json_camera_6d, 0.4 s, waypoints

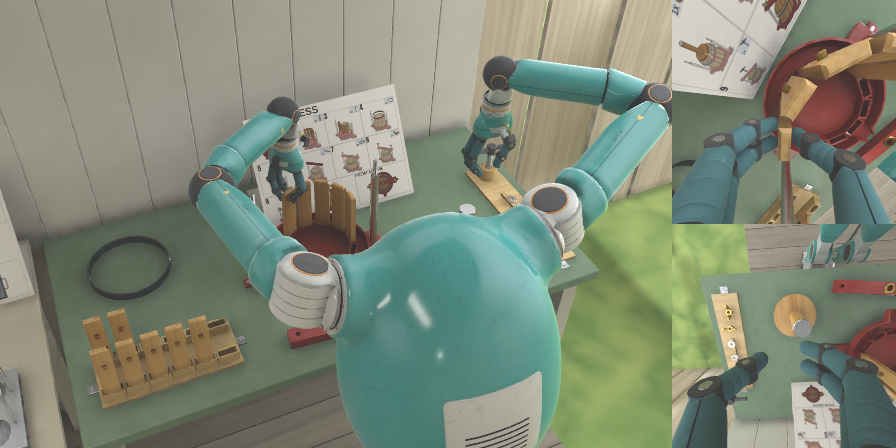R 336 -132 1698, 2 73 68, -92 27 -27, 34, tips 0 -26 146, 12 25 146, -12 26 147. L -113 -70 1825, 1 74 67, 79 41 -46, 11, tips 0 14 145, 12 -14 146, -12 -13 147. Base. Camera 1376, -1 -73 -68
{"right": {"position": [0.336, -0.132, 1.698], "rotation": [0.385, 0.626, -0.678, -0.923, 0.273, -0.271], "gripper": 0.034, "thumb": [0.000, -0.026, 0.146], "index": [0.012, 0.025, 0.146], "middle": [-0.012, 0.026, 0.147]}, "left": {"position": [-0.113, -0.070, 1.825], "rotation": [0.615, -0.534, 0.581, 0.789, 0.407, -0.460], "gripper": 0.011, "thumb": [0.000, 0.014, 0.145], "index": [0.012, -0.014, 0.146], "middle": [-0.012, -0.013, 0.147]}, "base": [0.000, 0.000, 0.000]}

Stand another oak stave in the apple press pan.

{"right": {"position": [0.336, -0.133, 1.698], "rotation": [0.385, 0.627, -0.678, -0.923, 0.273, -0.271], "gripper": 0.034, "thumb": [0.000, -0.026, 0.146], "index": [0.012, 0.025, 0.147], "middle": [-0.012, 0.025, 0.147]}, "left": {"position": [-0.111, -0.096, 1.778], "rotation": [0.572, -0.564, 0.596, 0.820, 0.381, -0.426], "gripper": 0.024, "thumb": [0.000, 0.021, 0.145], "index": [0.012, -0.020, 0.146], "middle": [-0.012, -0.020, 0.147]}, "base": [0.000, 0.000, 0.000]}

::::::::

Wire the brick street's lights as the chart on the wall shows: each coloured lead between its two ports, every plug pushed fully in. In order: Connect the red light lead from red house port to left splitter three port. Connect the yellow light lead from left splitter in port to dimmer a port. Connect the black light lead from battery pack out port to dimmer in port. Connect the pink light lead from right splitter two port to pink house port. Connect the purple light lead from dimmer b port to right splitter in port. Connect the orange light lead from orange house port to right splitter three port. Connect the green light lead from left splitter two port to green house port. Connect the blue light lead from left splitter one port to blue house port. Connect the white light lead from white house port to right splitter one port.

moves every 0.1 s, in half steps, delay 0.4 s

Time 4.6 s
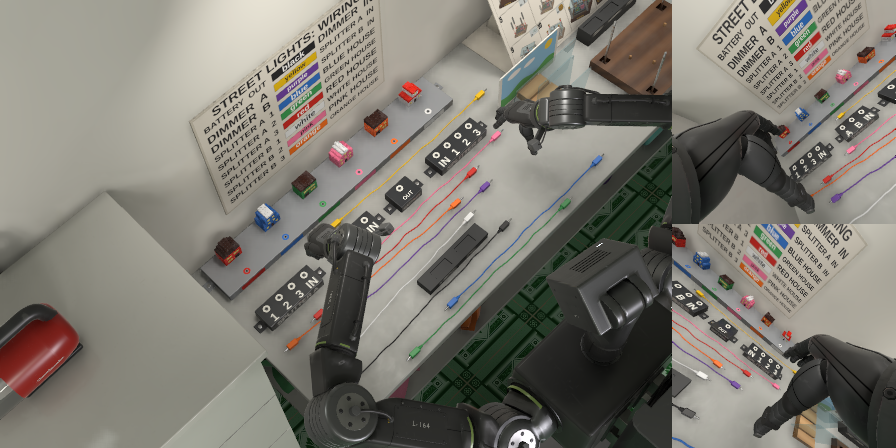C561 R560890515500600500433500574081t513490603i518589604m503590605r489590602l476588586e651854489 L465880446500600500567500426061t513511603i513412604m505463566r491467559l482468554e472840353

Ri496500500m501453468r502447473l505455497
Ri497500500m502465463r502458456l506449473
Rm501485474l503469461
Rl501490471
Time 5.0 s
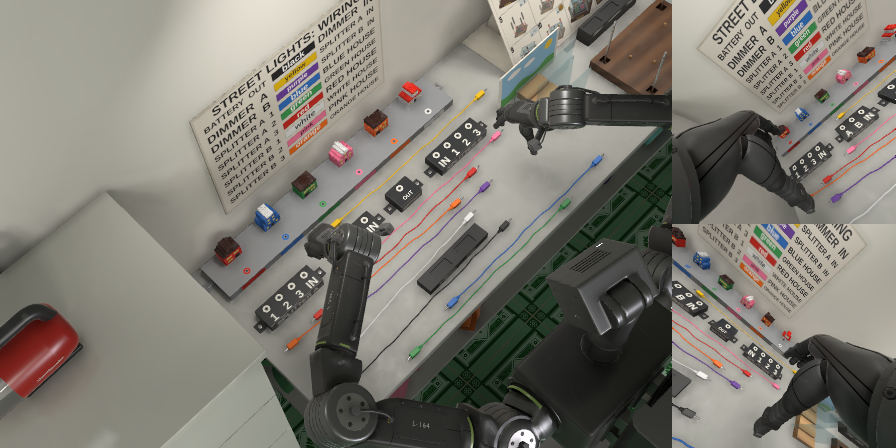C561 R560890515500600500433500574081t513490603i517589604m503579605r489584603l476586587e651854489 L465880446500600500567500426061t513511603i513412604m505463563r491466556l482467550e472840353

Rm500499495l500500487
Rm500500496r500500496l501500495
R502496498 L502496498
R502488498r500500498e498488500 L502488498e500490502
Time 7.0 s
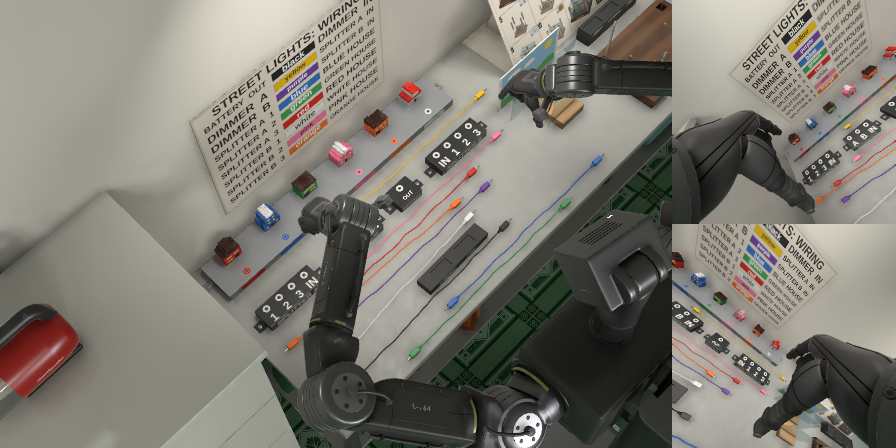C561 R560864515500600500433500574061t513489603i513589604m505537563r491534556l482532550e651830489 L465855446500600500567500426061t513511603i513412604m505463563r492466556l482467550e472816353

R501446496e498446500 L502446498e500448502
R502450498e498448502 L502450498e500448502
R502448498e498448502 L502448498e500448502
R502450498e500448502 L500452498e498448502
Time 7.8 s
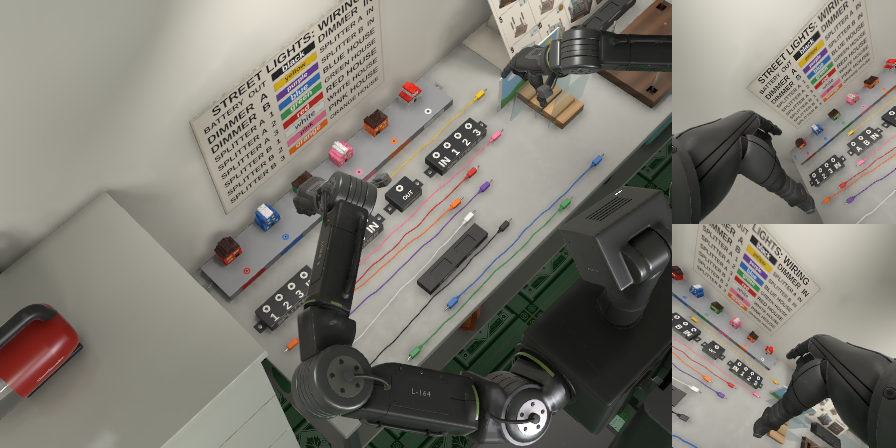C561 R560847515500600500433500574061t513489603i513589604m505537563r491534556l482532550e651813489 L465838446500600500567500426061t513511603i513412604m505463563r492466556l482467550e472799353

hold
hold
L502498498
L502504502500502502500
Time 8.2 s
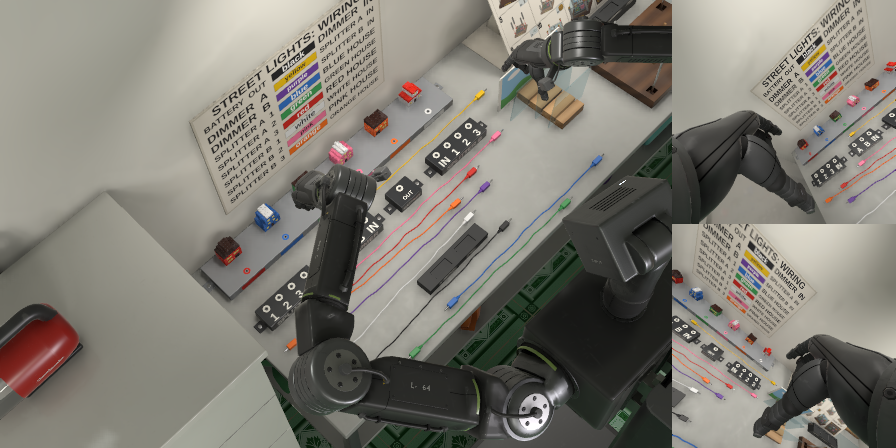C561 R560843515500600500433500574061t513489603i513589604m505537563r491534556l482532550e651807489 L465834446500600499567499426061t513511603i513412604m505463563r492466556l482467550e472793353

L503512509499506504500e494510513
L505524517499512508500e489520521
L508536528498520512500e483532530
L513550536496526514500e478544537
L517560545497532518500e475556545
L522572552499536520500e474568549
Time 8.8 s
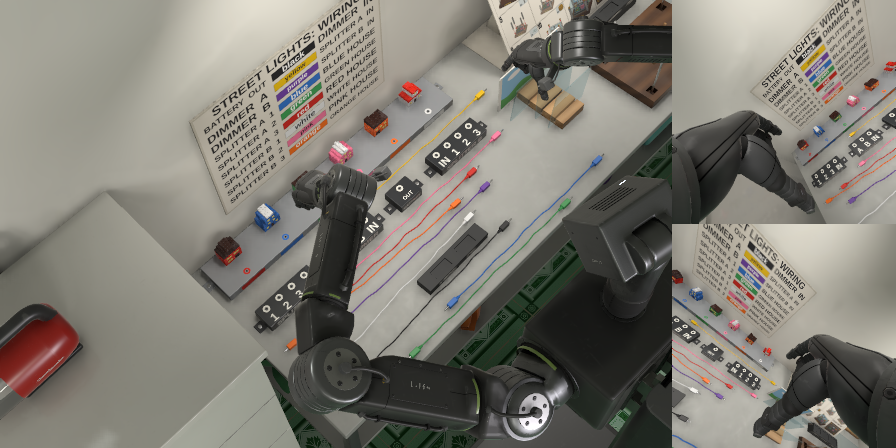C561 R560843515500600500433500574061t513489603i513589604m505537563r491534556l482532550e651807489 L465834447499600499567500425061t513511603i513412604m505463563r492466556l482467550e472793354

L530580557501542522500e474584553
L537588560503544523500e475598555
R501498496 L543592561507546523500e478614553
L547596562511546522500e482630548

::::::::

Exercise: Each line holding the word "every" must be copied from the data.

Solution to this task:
Wire the brick street's lights as the chart on the wall shows: each coloured lead between its two ports, every plug pushed fully in. In order: Connect the red light lead from red house port to left splitter three port. Connect the yellow light lead from left splitter in port to dimmer a port. Connect the black light lead from battery pack out port to dimmer in port. Connect the pink light lead from right splitter two port to pink house port. Connect the purple light lead from dimmer b port to right splitter in port. Connect the orange light lead from orange house port to right splitter three port. Connect the green light lead from left splitter two port to green house port. Connect the blue light lead from left splitter one port to blue house port. Connect the white light lead from white house port to right splitter one port.
moves every 0.1 s, in half steps, delay 0.4 s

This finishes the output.